Whenever economic growth in the US picks up, global investments fly out of emerging markets. However, India has bucked this trend, if one is to go by FDI inflows during the first nine months of 2017/18, raising confidence among domestic and international investors. The latest Department of Industrial Policy and Promotion data show FDI inflows of $48.20 billion in April-December 2017, raising hope that the inflows for the year will cross the last full year's figure of $60.08 billion. Though India's GDP growth slipped to 5.7 per cent in the April-June 2017 quarter, the July-September 2017 quarter numbers indicated strong recovery. Industrial growth of above 7 per cent for November and December also confirms that economic recovery is on course. Though fiscal slippage is a worry, improvement in bank credit offtake to 10 per cent, after 15 months of single-digit growth, supports the recovery story.
"US growth has been relatively strong. However, certain aggressive policy decisions there have given rise to uncertainty, and some of the macro-economic indicators in the past few quarters have not been very strong. This, coupled with the struggling Chinese economy, has put focus back on India," says Poddar of KPMG.
Experts are confident that the PE investment momentum will sustain for the next two years, except EY, which has put the timeline as 'the next one or two years'. Rising economic growth, low inflation and stable rupee are the positives, and though the fiscal deficit has risen, the situation is not alarming as of now. India is catching up on growth, and that is what PE funds are banking on. Mehra of Grant Thornton believes that IBC and PE investments will feed each other in the next few years.
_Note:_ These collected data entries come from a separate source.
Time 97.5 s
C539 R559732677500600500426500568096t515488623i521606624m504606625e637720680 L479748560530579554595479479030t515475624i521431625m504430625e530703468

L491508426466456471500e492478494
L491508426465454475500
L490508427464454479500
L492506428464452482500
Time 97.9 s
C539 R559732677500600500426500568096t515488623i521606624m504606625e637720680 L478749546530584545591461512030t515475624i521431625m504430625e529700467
Favourable policy environment, liberal monetary policy and faster FDI approvals will help growth in PE investments in the years to come, says Poddar of KPMG. Soni says in 2007 and 2008, PE deals were not happening because the promoters "did not want to sell", but now the promoters are being forced to sell if they fail to spruce up their operations. Mehra sees start-ups, banking/insurance, e-commerce, manufacturing, pharmaceutical, healthcare and biotech as the key areas expected to see action, apart from companies that gain from government spending, such as infrastructure.